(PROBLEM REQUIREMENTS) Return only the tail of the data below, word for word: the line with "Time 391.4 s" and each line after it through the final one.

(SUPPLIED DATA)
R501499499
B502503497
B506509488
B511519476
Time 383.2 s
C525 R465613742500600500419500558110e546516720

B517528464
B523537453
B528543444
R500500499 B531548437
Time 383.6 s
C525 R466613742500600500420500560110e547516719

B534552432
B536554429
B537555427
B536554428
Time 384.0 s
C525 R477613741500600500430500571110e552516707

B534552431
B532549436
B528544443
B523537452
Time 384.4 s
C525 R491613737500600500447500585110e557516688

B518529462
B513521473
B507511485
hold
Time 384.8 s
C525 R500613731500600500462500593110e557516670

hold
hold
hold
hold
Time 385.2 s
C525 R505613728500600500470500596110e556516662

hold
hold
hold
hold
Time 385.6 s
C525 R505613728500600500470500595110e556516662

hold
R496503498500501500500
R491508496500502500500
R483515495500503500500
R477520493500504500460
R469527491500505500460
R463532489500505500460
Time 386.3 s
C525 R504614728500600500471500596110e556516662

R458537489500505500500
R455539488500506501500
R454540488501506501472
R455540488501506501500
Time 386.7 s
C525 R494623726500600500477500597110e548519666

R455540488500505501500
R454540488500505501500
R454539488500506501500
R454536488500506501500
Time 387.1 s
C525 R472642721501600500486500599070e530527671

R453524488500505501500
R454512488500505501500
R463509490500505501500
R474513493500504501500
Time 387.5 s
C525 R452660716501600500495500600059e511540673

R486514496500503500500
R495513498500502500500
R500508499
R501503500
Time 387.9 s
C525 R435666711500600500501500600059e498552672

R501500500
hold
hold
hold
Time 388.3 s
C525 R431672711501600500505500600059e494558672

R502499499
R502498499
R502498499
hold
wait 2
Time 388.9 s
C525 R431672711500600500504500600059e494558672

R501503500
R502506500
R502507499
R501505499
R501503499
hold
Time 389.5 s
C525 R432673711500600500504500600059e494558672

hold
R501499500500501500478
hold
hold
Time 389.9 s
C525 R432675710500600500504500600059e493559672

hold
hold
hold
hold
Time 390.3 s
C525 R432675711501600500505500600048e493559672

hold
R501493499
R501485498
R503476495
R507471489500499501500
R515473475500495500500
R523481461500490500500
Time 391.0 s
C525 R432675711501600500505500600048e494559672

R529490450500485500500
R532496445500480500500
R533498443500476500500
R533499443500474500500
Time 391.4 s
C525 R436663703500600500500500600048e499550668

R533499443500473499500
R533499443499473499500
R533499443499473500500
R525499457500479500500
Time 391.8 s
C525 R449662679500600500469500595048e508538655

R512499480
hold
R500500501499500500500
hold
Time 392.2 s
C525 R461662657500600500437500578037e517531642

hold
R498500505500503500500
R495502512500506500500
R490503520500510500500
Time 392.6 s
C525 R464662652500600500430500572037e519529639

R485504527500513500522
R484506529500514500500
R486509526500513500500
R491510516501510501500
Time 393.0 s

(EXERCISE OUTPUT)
Time 391.4 s
C525 R436663703500600500500500600048e499550668

R533499443500473499500
R533499443499473499500
R533499443499473500500
R525499457500479500500
Time 391.8 s
C525 R449662679500600500469500595048e508538655

R512499480
hold
R500500501499500500500
hold
Time 392.2 s
C525 R461662657500600500437500578037e517531642

hold
R498500505500503500500
R495502512500506500500
R490503520500510500500
Time 392.6 s
C525 R464662652500600500430500572037e519529639

R485504527500513500522
R484506529500514500500
R486509526500513500500
R491510516501510501500
Time 393.0 s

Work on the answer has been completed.